Materi Komprehensif: Dari Syariat hingga Literasi
Para peserta dibekali tiga materi pilar utama yang disampaikan oleh para pakar di bidangnya:
-
Fiqih Khutbah: Ust. Nur Kholis, Lc., M.M. mengupas tuntas rukun dan syarat sah khutbah sesuai tuntunan syariat. Ia menekankan pentingnya memenuhi lima rukun khutbah—Hamdalah, Shalawat, Wasiat Taqwa, Ayat Al-Qur’an, dan Doa—agar ibadah Jumat jamaah tetap terjaga keabsahannya.
-
Teknik Penulisan: Ust. Baihaqi Nu’man, SHI., MH., CDAI. memberikan tips praktis agar khutbah menjadi menarik dan sistematis. Ia mendorong khatib untuk memulai materi dengan isu aktual di masyarakat, memperkuatnya dengan dalil, dan menutupnya dengan solusi praktis yang komunikatif.
-
Personal Branding & Literasi: Ust. Fachri Firdaus, MA menyoroti pentingnya kewibawaan seorang khatib. Menariknya, ia menekankan bahwa personal branding bisa diperkuat melalui tulisan. “Menerbitkan buku naskah khutbah adalah langkah strategis untuk membangun otoritas keilmuan sekaligus memperluas jangkauan dakwah melampaui mimbar masjid,” tuturnya.

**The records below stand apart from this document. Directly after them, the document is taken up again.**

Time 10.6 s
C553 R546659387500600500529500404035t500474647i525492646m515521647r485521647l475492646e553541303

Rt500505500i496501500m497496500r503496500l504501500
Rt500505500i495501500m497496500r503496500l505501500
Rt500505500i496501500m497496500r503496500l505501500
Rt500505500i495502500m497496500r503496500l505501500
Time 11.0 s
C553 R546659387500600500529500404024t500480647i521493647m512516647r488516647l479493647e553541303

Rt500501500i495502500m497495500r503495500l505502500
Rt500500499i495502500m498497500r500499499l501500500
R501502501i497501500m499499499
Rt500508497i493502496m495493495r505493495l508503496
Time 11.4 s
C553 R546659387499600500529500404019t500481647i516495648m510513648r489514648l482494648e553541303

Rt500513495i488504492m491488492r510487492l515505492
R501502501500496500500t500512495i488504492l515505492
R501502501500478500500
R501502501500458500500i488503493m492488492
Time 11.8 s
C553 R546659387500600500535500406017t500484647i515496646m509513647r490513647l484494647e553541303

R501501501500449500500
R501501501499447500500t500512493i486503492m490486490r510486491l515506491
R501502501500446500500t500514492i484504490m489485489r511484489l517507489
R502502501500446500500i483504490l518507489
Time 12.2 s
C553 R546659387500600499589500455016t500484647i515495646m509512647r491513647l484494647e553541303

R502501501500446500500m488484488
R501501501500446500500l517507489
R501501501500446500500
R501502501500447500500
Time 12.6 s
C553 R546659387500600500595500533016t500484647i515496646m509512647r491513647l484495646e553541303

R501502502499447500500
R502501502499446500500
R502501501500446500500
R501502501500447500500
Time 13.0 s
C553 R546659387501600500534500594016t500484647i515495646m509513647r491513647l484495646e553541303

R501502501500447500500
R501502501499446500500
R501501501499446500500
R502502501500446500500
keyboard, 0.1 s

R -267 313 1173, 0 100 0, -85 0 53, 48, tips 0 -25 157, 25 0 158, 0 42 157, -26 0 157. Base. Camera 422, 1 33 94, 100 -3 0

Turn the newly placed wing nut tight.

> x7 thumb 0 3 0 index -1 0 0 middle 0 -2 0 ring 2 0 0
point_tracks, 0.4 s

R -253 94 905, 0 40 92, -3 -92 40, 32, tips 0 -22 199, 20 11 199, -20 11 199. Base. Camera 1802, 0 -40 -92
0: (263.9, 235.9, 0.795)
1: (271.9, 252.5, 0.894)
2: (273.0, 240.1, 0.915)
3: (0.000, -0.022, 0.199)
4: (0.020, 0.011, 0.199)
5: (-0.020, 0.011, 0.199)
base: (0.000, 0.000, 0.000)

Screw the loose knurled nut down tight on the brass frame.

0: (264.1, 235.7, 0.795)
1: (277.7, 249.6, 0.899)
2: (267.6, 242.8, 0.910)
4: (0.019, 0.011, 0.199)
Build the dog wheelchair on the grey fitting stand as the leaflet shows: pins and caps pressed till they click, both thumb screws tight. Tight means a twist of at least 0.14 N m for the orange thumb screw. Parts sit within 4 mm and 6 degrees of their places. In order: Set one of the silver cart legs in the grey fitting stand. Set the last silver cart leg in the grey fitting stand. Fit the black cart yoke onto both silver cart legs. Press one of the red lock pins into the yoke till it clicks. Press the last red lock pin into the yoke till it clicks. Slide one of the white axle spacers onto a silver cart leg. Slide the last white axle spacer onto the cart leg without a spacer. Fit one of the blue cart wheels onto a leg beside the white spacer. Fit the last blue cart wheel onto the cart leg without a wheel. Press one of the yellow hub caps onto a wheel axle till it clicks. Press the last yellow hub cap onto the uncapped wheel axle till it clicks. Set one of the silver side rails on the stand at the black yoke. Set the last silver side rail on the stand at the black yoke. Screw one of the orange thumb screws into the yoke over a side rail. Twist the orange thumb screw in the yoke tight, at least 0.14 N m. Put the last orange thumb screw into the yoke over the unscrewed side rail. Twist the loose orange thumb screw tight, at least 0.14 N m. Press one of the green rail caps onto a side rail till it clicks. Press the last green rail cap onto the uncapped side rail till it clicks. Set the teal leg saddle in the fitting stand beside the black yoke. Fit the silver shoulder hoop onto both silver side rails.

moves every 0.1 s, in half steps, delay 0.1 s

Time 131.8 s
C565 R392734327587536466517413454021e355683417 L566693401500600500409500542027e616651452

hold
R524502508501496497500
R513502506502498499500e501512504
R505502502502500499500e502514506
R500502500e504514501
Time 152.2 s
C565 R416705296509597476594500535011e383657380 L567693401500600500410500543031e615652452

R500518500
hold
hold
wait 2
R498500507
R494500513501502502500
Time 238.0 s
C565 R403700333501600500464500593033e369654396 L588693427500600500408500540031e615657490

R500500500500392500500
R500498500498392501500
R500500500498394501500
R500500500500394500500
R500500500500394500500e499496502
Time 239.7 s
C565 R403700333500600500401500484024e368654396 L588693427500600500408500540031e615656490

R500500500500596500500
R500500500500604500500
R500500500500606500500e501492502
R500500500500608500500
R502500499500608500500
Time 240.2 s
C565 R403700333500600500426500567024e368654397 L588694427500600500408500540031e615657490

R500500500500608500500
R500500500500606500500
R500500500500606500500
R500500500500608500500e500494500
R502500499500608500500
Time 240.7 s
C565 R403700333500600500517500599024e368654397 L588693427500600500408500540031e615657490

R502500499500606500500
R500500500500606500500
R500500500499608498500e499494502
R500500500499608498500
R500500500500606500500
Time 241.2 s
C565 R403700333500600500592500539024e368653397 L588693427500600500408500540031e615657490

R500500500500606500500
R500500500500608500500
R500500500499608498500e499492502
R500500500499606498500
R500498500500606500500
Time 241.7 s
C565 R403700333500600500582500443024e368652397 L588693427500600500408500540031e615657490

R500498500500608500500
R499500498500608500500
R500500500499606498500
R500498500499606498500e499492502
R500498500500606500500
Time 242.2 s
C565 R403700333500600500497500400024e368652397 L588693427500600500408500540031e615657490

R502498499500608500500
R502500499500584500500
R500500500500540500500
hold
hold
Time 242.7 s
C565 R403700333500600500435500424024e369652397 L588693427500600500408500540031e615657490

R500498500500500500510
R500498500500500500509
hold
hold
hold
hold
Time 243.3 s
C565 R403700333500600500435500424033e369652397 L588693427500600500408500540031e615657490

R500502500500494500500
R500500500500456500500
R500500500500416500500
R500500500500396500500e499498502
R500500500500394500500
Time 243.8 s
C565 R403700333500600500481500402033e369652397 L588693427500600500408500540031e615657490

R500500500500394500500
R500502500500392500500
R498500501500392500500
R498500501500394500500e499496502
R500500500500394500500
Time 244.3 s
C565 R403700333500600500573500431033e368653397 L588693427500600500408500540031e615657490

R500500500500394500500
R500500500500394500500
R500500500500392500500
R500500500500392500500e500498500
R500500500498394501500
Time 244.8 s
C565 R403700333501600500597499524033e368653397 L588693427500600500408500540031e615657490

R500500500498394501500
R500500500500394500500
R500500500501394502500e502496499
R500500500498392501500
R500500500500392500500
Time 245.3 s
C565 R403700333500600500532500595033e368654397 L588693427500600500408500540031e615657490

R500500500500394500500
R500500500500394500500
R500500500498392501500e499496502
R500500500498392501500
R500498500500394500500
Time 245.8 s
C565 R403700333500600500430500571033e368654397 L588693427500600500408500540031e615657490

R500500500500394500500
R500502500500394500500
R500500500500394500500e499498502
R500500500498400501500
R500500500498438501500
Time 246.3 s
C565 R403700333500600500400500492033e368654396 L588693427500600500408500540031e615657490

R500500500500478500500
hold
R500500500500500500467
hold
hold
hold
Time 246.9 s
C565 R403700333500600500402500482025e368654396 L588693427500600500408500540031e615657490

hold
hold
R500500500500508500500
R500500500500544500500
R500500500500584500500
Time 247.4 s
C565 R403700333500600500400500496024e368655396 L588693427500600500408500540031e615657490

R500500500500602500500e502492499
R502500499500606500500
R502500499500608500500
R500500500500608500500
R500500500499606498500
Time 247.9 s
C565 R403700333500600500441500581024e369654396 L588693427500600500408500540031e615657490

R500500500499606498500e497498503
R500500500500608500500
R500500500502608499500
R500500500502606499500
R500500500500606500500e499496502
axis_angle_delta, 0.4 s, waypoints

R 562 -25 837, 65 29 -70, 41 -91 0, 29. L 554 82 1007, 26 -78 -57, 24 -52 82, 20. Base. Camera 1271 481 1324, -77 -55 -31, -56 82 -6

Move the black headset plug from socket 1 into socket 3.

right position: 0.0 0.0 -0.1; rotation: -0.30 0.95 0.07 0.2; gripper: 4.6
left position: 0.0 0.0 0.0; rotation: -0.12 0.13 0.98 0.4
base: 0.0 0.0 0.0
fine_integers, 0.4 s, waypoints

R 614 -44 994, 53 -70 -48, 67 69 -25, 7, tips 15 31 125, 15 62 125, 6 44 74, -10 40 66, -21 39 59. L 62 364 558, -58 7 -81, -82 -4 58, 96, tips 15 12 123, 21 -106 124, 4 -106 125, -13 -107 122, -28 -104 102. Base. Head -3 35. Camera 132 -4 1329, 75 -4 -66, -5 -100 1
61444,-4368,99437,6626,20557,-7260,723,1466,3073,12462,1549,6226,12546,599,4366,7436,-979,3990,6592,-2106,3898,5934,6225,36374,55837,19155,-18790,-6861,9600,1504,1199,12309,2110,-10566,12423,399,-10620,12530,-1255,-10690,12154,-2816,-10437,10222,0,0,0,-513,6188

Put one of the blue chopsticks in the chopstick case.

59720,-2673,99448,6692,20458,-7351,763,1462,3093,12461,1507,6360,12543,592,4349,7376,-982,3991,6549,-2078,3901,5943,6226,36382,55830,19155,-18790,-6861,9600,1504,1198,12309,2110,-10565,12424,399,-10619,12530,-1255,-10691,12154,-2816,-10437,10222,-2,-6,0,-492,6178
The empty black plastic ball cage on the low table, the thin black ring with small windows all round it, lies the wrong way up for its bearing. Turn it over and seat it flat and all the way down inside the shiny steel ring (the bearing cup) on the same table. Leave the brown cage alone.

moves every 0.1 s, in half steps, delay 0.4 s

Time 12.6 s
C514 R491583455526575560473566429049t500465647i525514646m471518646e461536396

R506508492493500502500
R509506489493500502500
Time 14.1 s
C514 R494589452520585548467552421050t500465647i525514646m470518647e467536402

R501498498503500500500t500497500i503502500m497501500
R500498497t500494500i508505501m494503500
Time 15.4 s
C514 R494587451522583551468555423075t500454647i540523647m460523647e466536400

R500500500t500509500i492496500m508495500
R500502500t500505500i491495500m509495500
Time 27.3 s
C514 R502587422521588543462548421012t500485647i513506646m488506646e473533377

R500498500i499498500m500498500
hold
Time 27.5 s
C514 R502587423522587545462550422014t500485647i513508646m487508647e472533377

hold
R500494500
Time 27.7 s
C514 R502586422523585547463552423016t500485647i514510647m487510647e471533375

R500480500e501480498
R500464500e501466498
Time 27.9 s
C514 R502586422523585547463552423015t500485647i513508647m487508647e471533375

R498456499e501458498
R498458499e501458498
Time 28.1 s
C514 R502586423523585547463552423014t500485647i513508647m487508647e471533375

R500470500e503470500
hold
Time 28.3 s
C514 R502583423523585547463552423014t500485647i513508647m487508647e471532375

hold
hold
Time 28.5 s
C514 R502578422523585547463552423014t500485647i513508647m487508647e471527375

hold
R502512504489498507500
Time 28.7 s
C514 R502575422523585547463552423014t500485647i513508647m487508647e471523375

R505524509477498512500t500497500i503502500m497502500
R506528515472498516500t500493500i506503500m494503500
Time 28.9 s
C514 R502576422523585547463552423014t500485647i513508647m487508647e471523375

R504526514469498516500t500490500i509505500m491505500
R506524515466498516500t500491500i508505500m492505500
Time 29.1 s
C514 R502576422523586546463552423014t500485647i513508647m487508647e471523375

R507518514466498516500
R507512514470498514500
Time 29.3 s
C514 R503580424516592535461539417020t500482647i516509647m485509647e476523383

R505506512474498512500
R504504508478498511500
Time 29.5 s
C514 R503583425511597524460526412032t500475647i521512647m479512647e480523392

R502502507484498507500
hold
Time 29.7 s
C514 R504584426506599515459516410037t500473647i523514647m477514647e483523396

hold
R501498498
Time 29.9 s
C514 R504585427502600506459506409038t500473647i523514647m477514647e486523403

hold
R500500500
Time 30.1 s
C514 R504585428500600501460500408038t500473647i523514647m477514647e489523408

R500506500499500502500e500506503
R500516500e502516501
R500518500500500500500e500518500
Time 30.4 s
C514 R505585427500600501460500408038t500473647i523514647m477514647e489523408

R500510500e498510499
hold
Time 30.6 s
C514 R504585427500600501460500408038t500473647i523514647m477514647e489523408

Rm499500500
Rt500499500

Apresiasi dan Implementasi Nyata
Panitia pelaksana, Ustad Toto, menyatakan rasa bangganya atas kedisiplinan para peserta. Dari hasil evaluasi praktik, panitia menetapkan tiga peserta terbaik yang menunjukkan performa unggul:
-
Juara 1: Ust. Nurhadi
-
Juara 2: Ust. Abdullah
-
Juara 3: Ust. Dian Permana
Sebagai apresiasi, ketiga peserta terbaik mendapatkan hadiah dari Bidang Sosial KMI dan langsung diberikan jadwal tugas khotib sebagai bentuk implementasi langsung dari hasil pelatihan.
Harapan Standarisasi se-Jakarta Timur
Ustad Toto berharap langkah ini menjadi pemantik bagi masjid-masjid lain di wilayah Jakarta Timur untuk melakukan hal serupa. Tujuannya adalah tercapainya standarisasi kualitas Imam dan Khatib demi kemaslahatan umat.
Acara ditutup dengan sesi foto bersama sebagai simbol komitmen bersama dalam meningkatkan kualitas dakwah di Jakarta Timur.